ザイザルは飲み合わせに注意が必要な薬がいくつかあります。
いずれも併用禁忌(併用できない)ではなく、併用注意(併用に注意が必要)というレベルであるため、絶対に併用できないわけではありませんが、併用する場合は様子を見ながら慎重に使用する必要があります。
併用注意の薬剤の詳細は以下通りです。

成分名 代表的な
製品
併用注意の理由
テオフィリン テオドール、テオロング セチリジン塩酸塩との併用により、テオフィリンの薬物動態に変化はないが、セチリジン塩酸塩の曝露量の増加が報告されている。

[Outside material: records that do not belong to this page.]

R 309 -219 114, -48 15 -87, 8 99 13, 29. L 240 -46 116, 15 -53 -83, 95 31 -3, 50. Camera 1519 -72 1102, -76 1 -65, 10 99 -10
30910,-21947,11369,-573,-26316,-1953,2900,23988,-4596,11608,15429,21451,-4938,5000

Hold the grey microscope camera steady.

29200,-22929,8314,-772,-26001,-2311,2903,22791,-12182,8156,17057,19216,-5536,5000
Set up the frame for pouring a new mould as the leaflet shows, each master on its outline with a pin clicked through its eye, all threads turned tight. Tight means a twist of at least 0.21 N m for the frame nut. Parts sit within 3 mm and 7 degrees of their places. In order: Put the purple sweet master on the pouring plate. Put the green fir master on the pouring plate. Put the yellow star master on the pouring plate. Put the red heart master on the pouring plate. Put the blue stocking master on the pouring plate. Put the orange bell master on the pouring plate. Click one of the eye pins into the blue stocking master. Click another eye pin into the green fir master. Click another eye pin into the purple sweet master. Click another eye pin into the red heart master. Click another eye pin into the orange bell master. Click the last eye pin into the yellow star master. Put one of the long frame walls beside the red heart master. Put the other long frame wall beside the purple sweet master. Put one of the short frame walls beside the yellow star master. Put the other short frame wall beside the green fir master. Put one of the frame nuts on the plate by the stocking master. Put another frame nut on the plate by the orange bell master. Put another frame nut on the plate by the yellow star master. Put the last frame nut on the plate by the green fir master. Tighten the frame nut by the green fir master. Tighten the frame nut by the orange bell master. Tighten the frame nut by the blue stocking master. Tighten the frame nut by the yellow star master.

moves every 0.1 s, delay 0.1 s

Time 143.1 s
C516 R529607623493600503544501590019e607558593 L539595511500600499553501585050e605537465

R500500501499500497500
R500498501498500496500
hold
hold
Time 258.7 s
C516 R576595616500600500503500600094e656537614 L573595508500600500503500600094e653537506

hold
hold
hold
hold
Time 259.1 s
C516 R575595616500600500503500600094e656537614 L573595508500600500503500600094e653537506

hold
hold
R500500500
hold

リトナビル ノービア セチリジン塩酸塩との併用により、セチリジン塩酸塩の曝露量の増加(40%)及びリトナビルの曝露量のわずかな変化(-11%)が報告されている。
中枢神経抑制剤
アルコール
中枢神経系に影響を与える可能性があるため、中枢神経抑制剤あるいはアルコールと併用する際は注意すること。
ピルシカイニド塩酸塩水和物 サンリズム セチリジン塩酸塩との併用により、両剤の血中濃度が上昇し、ピルシカイニド塩酸塩水和物の副作用が発現したとの報告がある。

ザイザルシロップとステロイドは飲み合わせ問題なし

アレルギーの症状が比較的重い場合にはステロイドを使用するケースもありますが、ザイザルシロップはステロイドとの飲み合わせは注意喚起されていなく、特に問題ありません。

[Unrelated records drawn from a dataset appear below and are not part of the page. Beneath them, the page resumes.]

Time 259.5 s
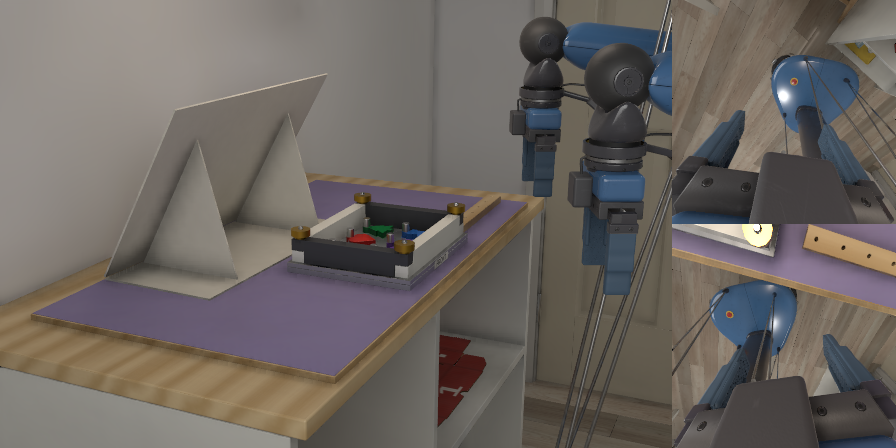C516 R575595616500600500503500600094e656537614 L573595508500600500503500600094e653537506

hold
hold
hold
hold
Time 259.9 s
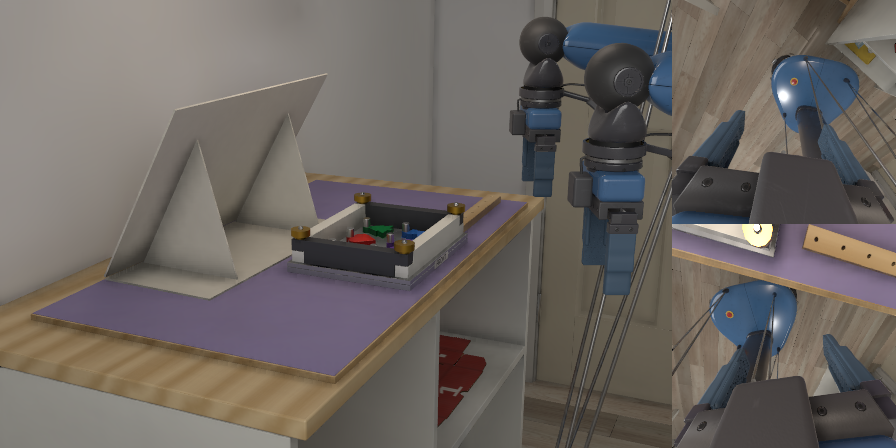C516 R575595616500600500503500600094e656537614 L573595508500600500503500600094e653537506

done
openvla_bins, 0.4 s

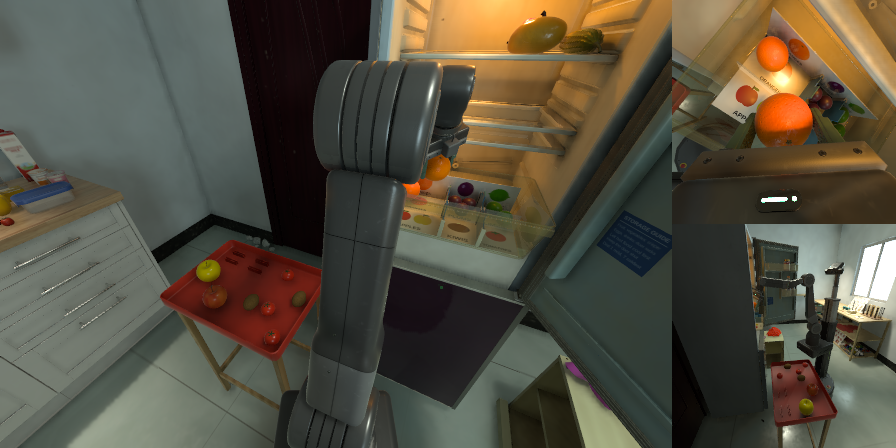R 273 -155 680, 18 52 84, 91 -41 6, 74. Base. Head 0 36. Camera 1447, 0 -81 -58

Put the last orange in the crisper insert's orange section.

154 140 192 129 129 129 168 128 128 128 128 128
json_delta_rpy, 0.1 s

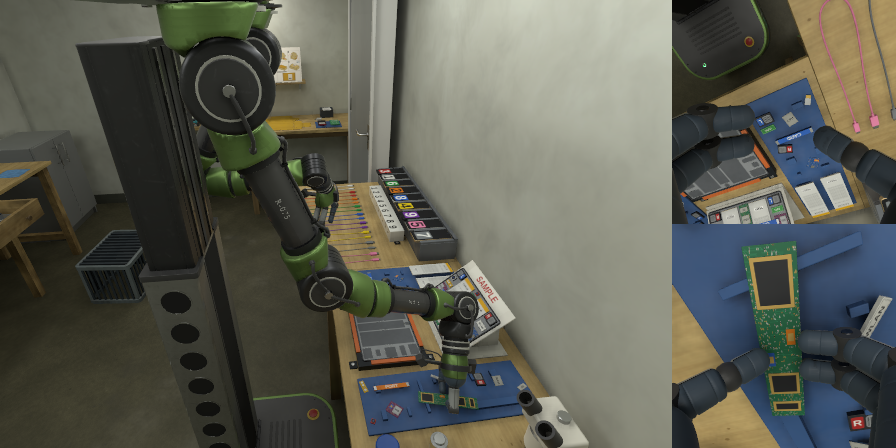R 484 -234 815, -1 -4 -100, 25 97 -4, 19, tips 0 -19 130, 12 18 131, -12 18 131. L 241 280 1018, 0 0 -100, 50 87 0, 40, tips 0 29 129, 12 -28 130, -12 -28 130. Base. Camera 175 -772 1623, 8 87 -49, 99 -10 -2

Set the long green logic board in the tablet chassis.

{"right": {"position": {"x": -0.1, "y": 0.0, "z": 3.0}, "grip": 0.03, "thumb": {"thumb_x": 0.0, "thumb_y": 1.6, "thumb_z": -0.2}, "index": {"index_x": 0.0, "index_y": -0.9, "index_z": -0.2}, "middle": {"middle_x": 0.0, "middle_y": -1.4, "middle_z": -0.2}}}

ザイザルシロップとステロイドが処方された場合には安心して使用しましょう。
 
薬を使用する際には必ず薬の説明書や添付文書を確認し、医師や薬剤師から指示された用法・用量で使用してください。また、違和感や副作用と思われる兆候を感じた場合は医師・薬剤師に相談してください。
今回紹介した内容はあくまで一例であり、必ずしも当てはまらないケースがあります。予めご承知ください。